When I Dream

~気侭な戯言日記~

あの夏の花火

2006-07-29 22:40:20 | ボクシリーズ(物語風/エッセイ風)
TVに映し出される隅田川花火大会の模様を見ながら・・・ボクは仲間達と過ごした夏を思い浮かべていた。毎年・・・7月最終週の土日は海へ一泊の小さな旅が仲間内では暗黙の了解になっていたのだが、今年は企画すらしなかった事が今さらながら少々悔やまれた。TVでは進行上、司会やゲストが映し出される事が多くいのは仕方がないとしても・・・カメラのファインダーを通して見る“花火の映像”はなんとも味気の無いもので、今でも・・・記憶を辿ると蘇ってくる仲間と楽しんだ夏の夜の花火の情景の方がボクにはリアルに感じられた。

7月の最後の土曜の夕方・・・東京にほど近い場所の宿に仲間は集まった。
水平線がオレンジ色に染まり、静かに仄かに暗くなっていく時刻になると・・・砂浜に家族連れやボクらのような仲間連れが花火を抱えて集まり始める。すっかり陽が落ちて海が黒く染まると、小さく・・・時には少し大きな白い波がほうき星のように、幾重にも重なって波打ち際に押し寄せる。波が打ち寄せるザ~と言う音に、手持ち花火のバチバチという音が次第に重なっていく。花火の放つ光と白い煙に混じる楽しそうな人の声・・・夜空に輝く星の粒に、打ち上げ花火のコントラストとグラデーションが彩りを添え始める。
凹状なゆるやかなカーブを描く海岸線は、東を向いても西を向いても・・・等間隔で海岸線を走る車のテールランプのように光を点在させていた。
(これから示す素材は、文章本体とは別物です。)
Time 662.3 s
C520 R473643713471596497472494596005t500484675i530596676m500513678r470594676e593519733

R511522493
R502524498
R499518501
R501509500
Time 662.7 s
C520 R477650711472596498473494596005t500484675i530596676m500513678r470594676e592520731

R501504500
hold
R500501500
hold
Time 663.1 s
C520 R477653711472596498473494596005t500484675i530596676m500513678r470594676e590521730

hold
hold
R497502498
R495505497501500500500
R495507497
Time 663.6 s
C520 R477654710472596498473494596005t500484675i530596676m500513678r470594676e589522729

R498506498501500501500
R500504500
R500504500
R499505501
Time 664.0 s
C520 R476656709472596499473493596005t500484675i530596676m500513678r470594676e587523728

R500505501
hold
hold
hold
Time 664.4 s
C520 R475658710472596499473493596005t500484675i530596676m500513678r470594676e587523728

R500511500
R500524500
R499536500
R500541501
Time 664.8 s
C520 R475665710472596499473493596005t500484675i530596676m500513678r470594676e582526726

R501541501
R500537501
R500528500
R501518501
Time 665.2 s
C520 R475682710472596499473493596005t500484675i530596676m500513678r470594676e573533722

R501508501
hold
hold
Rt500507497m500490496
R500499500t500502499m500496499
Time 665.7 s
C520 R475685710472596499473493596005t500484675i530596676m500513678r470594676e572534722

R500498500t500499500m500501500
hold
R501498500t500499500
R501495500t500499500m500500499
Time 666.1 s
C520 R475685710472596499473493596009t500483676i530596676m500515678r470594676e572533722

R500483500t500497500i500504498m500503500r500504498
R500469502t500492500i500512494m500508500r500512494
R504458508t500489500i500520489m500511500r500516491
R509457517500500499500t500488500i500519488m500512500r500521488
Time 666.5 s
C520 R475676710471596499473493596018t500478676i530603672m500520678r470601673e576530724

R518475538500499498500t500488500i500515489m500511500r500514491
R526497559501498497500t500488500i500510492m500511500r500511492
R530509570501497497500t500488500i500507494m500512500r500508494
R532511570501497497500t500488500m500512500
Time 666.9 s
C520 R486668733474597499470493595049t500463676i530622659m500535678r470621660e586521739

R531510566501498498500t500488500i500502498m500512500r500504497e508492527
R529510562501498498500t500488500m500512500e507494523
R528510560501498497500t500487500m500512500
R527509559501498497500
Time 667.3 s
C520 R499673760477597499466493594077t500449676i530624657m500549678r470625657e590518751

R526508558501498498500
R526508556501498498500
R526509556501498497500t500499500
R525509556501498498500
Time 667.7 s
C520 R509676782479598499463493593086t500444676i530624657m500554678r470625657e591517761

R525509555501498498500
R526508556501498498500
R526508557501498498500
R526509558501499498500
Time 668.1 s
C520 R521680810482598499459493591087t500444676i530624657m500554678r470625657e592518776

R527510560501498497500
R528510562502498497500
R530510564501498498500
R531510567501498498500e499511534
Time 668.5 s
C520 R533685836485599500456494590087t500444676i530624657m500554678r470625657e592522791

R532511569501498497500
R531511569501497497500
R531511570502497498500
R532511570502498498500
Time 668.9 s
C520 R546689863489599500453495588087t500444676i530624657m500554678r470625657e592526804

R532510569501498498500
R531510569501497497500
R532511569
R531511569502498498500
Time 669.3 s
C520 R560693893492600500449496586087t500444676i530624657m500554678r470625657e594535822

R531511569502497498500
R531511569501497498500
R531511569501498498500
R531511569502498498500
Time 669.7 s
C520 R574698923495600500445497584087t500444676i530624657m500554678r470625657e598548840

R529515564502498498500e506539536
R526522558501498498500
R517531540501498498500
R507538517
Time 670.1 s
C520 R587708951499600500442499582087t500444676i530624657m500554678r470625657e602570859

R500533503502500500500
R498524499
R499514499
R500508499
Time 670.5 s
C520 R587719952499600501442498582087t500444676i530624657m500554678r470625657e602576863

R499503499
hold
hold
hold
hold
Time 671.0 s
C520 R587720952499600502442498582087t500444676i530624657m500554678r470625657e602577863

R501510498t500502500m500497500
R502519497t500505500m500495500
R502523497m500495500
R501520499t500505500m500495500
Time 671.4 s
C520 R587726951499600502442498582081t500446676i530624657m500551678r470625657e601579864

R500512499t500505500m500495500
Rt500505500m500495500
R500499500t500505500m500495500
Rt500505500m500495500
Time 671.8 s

みかんの段ボールに山と積まれた花火は、思い思いに選んで手にする仲間にどんどん消化されていく。ある年の夏に覚えた・・・ロケット花火をまとめて20本・・・は、近くで花火を楽しむ他のグループや家族連れを圧倒してちょっぴり誇らしげな気分を味わえた。たが、ボクらよりも後に登場した隣の学生のグループは、花火大会さながらな計算したような数種類複数の打ち上げ花火同時点火と言う・・・夜空に見事な彩りを放ってみせたのだった。
花火を見ていたギャラリーにどよめきと歓声をおこさせたその彼ら・・・ボクらも皆圧倒され、仲間内で無言で目を合わせあった。一つ一つでは単調で味気ない市販の花火でも、組み合わせの種類と本数によっては自分達も楽しめて、ギャラリーの目も楽しませる事が出来るのを始めて知った夏だった。

“凄ぇ!あれやりたいな~”皆そう思っていたが、ボクらの花火は段ボールにあと僅かしかなく・・・ボクが最後にやろうと残しておいた大好きな“飛び魚”が数本と、他数本の打ち上げしか残っていなかった。この組み合わせでは到底彼らには敵わない。取りあえず“飛び魚”を単体で1本上げてみると・・・飛び散る火花と同時に“おぉ~!”と大きな歓声が沸いて、ボクはなぜだか少し誇らしい思いがしたのだった。

その当時では“飛び魚”と言う花火は比較的まだ珍しい花火だったと思う。
TVの隅田川花火大会で・・・花火師達が競って打ち上げている花火を見ていて、ボクはそんな夏の日の花火を思いだして脳裏に重ねていた。花火大会の混雑した会場には行きたくはないが、段ボール山積みの花火を買い込んで、気のいい仲間と夏の夜の海岸で過ごすのは悪くはないものだ。目を閉じてみると・・・一筋の光が一瞬拡がって儚く消えていくようだった。そして、何枚もの画像が現れては消え・・・夏の日を思い起こさせるのだった。
それは今でも色褪せていない・・・色鮮やかなモノだった。